The numbers break down like this:
• The American Academy of Family Physicians says 13% of respondents didn’t participate in Medicare last year, up from 8% in 2008 and 6% in 2004.
• The American Osteopathic Association says 15% of its members don’t participate in Medicare and 19% don’t accept new Medicare patients. If the cut is not reversed, it says, the numbers will double.
• The American Medical Association says 17% of more than 9,000 doctors surveyed restrict the number of Medicare patients in their practice. Among primary care physicians, the rate is 31%.
Note especially that final group. Primary care physicians are the group of physicians that the newly passed health care reform law depends on to implement its “preventive care” regime.
The reason is rather simple and straight forward – Medicare offers 78% of what private insurance pays in compensation for a doctor’s services. Why doctors are leaving or restricting new Medicare patients is rather easy to understand as well:
“Physicians are saying, ‘I can’t afford to keep losing money,’ ” says Lori Heim, president of the family doctors’ group.
Consequently they cut or drastically restrict the source of the loss. While most doctors are not going to turn away existing Medicare patients, they may not accept new ones and finally, through attrition, close their practice to Medicare patients.
It isn’t rocket science – no good businessman is going to continue to do things in which the net result is a loss of money. And a doctor’s private practice is a business – one which employs a number of people. He or she, like any business person running a small business, cannot afford the losses. So they identify the problem and eliminate it.

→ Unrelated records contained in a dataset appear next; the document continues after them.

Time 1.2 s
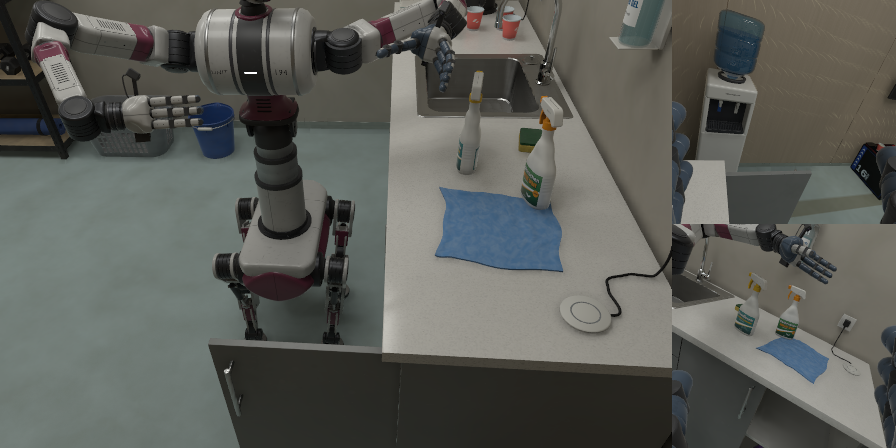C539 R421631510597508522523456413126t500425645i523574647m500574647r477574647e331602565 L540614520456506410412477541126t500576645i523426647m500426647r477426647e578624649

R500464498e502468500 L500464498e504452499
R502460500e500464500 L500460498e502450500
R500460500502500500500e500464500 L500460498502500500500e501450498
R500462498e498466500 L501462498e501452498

As this continues it will put them in a direct confrontation with the federal government. It is anyone’s guess, given the current administration’s choices for wielding power, how that will turn out. But what this rejection of the compensation offered by government is doing is bringing to the fore is one of the underlying conflicts of the new health care law – the premise of the law is that government can control costs (and payments) and thereby make medical care less costly. The doctors are saying, go for it, but I’m not playing.
At some point, government is going to have too address those who make that declaration. We’ll then see how free of a country we really are, won’t we?